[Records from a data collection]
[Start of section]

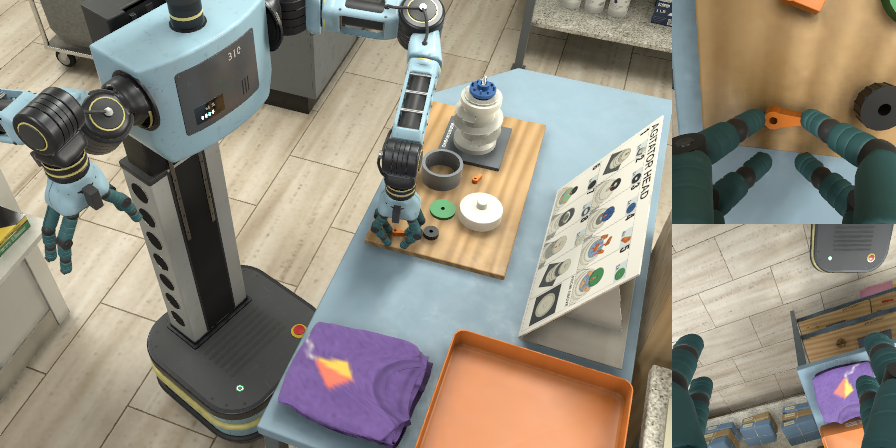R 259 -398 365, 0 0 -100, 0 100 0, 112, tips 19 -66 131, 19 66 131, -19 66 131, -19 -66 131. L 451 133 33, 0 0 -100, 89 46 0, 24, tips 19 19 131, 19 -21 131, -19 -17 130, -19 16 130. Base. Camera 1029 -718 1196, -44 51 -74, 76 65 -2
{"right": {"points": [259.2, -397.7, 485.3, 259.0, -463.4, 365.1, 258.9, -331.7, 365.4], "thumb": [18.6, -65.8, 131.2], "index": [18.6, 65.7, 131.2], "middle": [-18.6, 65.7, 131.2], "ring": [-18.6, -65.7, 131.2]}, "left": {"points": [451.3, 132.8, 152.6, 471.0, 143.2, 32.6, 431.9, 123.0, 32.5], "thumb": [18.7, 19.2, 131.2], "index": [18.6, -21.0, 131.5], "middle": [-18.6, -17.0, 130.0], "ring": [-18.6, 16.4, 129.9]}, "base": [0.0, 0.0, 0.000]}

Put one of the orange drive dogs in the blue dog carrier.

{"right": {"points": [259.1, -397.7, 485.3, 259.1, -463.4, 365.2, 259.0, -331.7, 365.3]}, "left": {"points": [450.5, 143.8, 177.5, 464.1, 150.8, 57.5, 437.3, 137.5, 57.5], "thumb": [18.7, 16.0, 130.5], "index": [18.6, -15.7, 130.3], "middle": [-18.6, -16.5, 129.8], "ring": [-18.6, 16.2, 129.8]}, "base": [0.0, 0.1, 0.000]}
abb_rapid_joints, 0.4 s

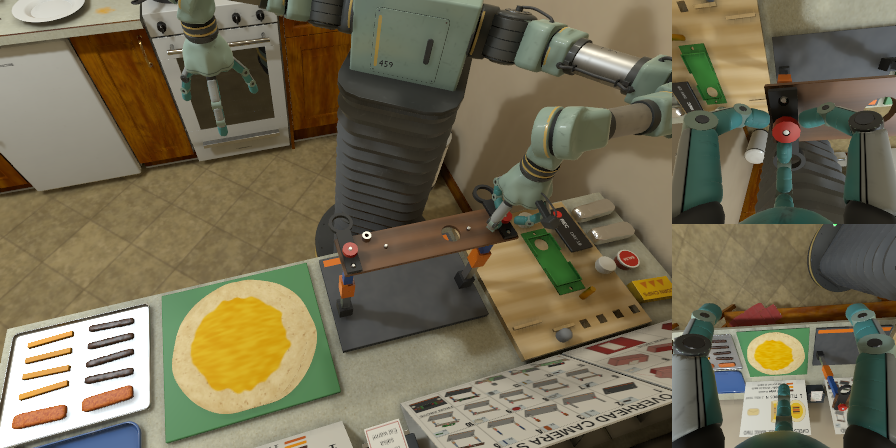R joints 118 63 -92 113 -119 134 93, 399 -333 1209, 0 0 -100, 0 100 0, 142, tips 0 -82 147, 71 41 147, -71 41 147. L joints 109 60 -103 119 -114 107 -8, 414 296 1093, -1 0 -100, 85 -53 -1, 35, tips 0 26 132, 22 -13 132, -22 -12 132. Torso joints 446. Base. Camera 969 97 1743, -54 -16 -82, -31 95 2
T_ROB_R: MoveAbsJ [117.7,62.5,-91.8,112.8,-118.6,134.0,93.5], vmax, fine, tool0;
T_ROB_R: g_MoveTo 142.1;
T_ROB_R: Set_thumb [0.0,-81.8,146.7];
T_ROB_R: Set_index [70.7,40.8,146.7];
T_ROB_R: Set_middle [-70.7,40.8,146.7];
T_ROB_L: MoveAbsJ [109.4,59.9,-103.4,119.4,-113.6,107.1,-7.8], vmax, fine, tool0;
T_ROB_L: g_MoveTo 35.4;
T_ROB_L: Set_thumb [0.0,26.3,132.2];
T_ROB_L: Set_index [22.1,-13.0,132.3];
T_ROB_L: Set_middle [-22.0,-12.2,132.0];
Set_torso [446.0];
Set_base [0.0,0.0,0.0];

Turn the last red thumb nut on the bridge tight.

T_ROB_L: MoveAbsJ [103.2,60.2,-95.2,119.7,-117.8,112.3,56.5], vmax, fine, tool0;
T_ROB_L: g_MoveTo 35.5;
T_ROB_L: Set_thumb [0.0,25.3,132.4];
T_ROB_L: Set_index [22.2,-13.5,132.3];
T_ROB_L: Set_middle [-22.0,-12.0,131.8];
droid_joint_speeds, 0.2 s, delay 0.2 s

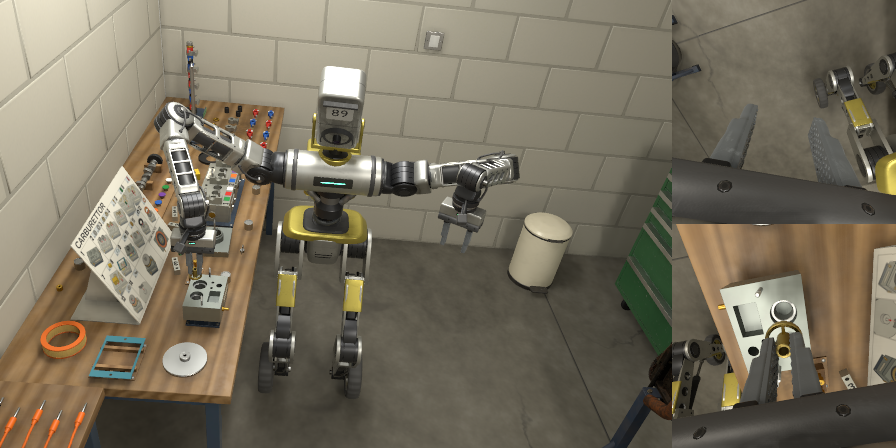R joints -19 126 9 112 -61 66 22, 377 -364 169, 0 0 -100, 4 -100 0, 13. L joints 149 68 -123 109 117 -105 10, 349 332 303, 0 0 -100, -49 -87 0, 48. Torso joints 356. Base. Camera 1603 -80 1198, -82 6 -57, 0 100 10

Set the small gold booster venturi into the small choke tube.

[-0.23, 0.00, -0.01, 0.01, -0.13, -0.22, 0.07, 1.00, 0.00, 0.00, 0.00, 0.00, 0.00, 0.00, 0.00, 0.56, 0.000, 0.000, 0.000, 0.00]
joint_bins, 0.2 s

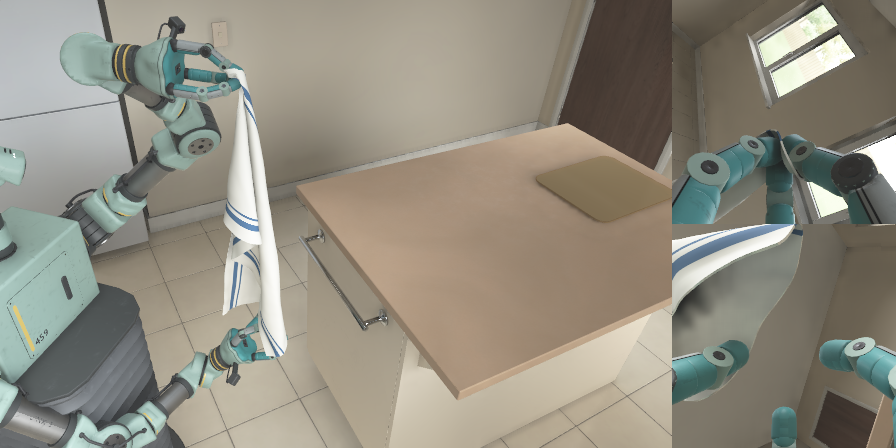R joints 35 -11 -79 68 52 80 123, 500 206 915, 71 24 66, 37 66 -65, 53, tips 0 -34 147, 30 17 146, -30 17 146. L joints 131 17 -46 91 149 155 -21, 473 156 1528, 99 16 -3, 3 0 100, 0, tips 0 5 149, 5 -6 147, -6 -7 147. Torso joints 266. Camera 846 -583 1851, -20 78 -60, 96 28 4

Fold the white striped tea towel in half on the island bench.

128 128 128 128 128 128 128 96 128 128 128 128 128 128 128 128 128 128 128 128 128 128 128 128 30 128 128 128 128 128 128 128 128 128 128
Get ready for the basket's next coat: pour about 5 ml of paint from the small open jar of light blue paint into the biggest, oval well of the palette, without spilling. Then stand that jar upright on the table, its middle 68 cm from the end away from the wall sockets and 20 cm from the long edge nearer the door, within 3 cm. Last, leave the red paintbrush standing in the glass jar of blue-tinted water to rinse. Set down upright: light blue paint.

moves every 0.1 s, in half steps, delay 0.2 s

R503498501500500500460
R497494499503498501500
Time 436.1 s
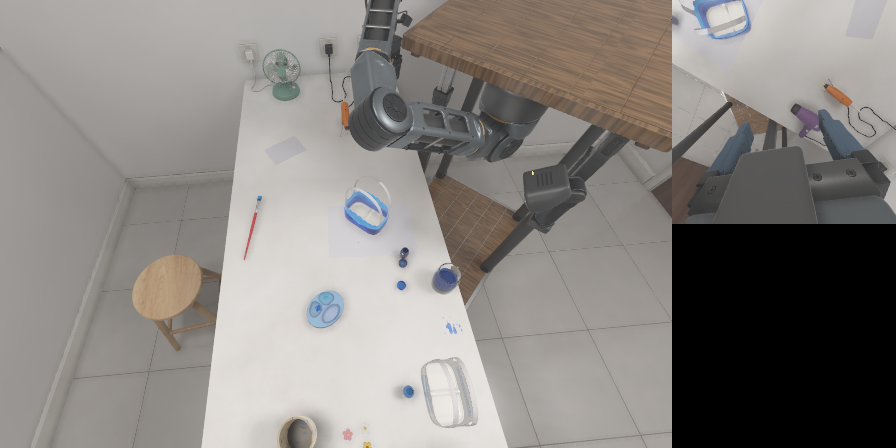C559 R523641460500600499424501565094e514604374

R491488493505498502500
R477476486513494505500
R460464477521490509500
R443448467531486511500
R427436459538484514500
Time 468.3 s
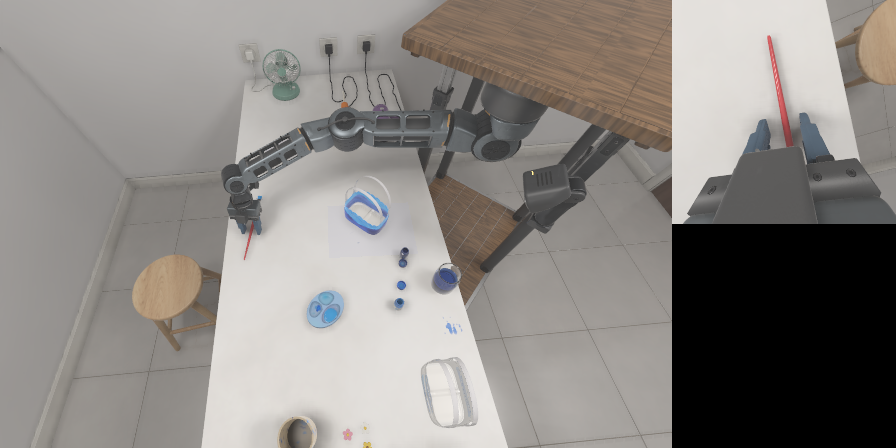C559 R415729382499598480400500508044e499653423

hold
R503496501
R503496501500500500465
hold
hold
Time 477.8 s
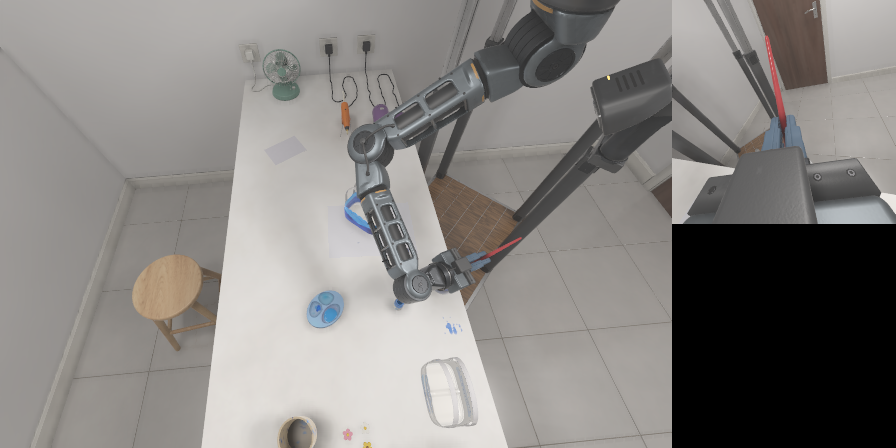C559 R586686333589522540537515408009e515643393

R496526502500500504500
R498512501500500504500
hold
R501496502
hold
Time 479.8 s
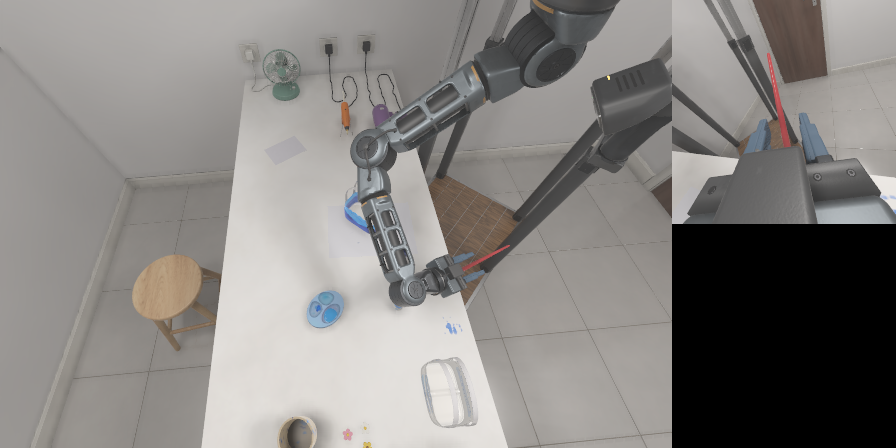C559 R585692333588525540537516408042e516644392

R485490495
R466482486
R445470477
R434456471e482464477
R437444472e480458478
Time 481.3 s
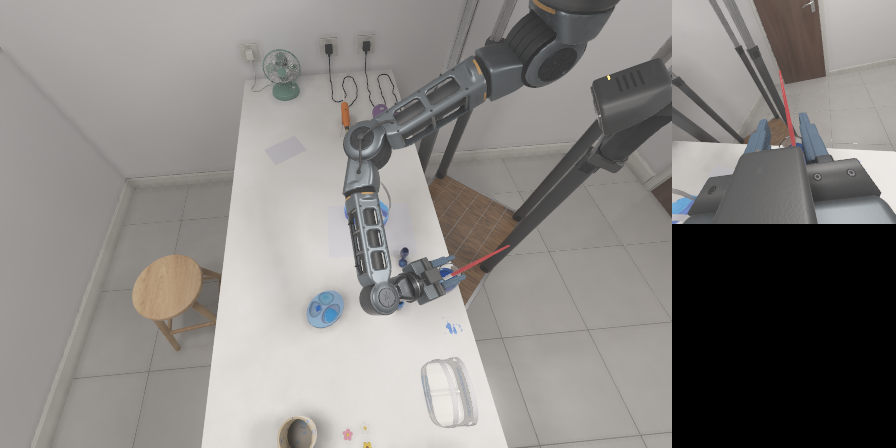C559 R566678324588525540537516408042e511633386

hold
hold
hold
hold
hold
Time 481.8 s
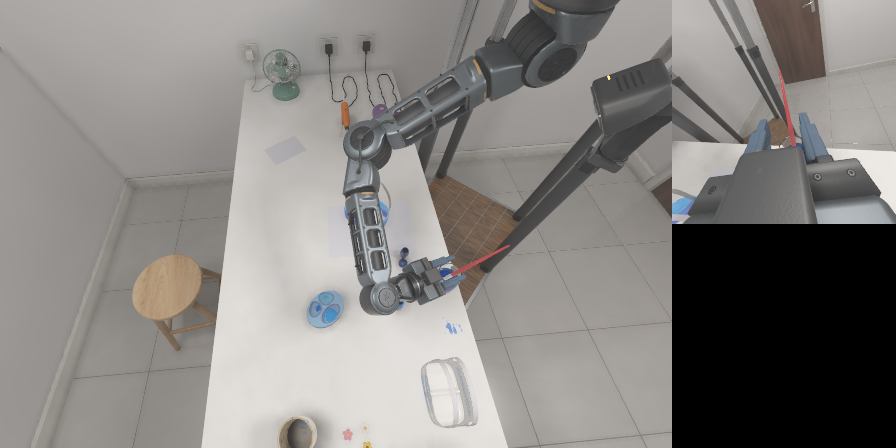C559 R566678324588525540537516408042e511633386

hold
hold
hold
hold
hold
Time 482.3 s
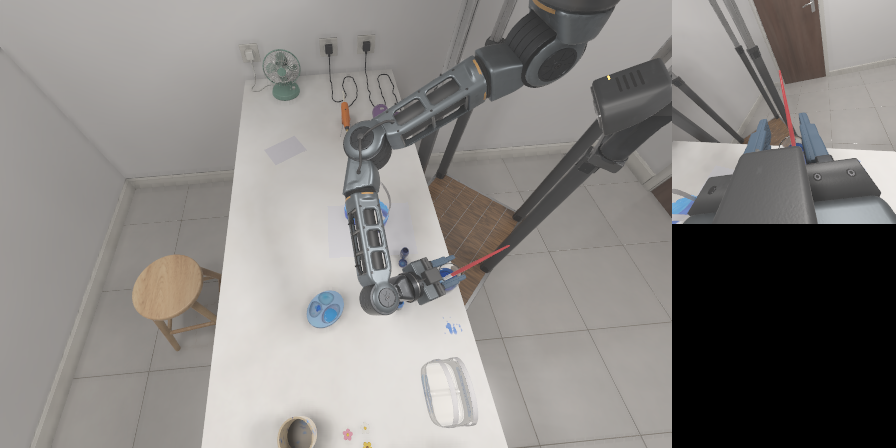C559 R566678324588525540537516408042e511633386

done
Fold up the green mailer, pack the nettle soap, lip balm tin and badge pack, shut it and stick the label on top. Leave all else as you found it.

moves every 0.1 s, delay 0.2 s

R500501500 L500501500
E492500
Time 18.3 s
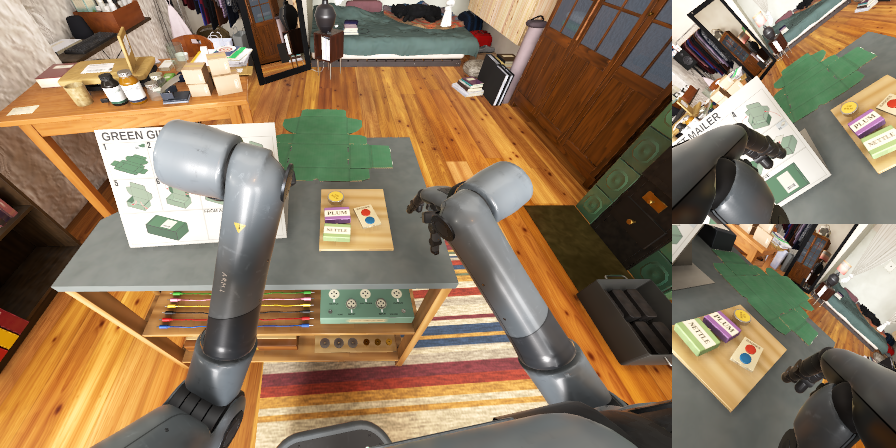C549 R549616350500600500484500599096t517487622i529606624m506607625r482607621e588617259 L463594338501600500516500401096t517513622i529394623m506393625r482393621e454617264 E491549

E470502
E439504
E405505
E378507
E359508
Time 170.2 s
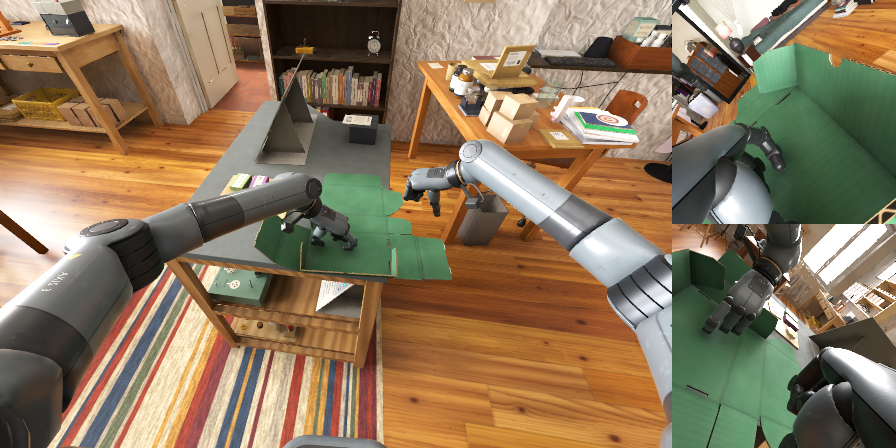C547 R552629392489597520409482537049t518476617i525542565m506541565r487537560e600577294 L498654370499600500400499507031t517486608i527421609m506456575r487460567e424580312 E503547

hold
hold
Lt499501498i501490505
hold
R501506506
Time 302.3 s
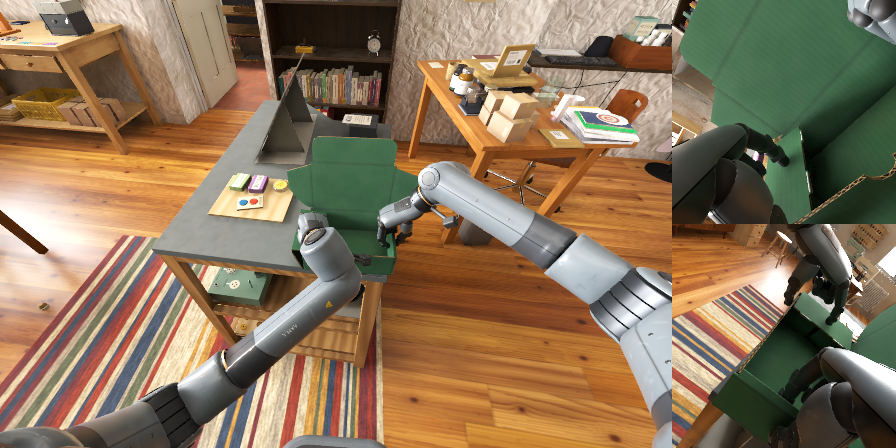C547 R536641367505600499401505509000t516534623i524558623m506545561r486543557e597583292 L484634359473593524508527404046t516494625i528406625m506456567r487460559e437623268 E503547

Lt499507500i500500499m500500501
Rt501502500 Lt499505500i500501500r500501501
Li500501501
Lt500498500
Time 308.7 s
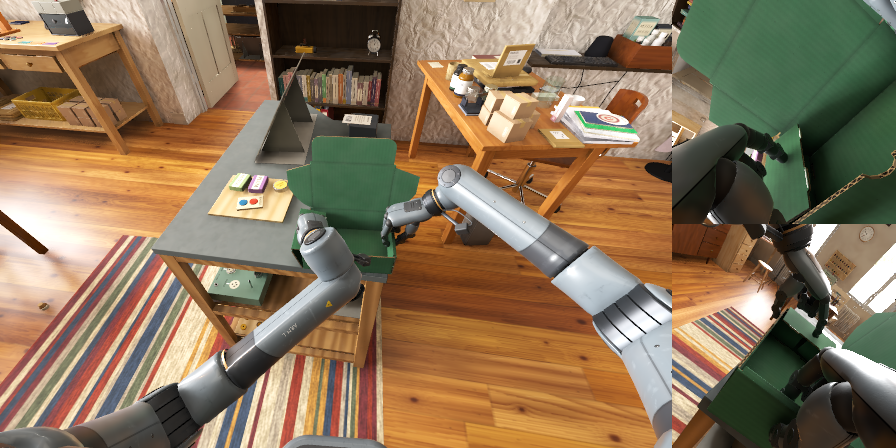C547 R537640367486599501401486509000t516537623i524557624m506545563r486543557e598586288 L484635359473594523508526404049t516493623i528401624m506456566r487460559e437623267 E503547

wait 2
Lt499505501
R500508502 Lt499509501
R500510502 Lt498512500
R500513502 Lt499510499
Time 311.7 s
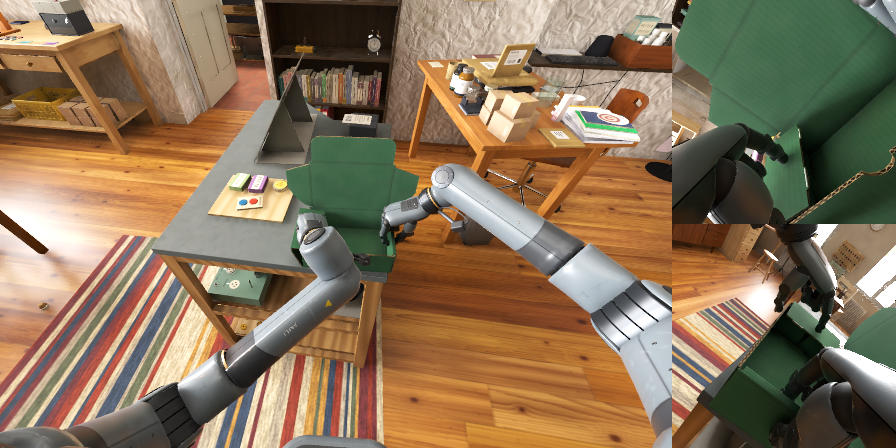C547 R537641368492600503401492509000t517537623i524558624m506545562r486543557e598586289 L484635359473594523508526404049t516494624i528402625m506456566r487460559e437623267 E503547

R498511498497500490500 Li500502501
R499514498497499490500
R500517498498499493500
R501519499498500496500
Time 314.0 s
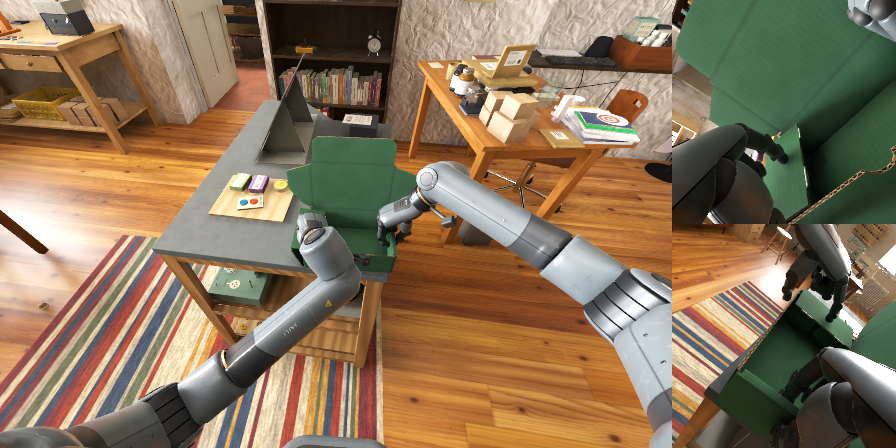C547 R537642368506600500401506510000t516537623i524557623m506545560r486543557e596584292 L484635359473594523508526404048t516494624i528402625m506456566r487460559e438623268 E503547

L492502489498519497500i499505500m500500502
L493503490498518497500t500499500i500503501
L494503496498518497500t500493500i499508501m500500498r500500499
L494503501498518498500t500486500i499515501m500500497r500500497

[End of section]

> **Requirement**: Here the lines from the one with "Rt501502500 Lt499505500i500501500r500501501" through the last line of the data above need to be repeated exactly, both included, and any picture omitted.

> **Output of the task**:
Rt501502500 Lt499505500i500501500r500501501
Li500501501
Lt500498500
Time 308.7 s
C547 R537640367486599501401486509000t516537623i524557624m506545563r486543557e598586288 L484635359473594523508526404049t516493623i528401624m506456566r487460559e437623267 E503547

wait 2
Lt499505501
R500508502 Lt499509501
R500510502 Lt498512500
R500513502 Lt499510499
Time 311.7 s
C547 R537641368492600503401492509000t517537623i524558624m506545562r486543557e598586289 L484635359473594523508526404049t516494624i528402625m506456566r487460559e437623267 E503547

R498511498497500490500 Li500502501
R499514498497499490500
R500517498498499493500
R501519499498500496500
Time 314.0 s
C547 R537642368506600500401506510000t516537623i524557623m506545560r486543557e596584292 L484635359473594523508526404048t516494624i528402625m506456566r487460559e438623268 E503547

L492502489498519497500i499505500m500500502
L493503490498518497500t500499500i500503501
L494503496498518497500t500493500i499508501m500500498r500500499
L494503501498518498500t500486500i499515501m500500497r500500497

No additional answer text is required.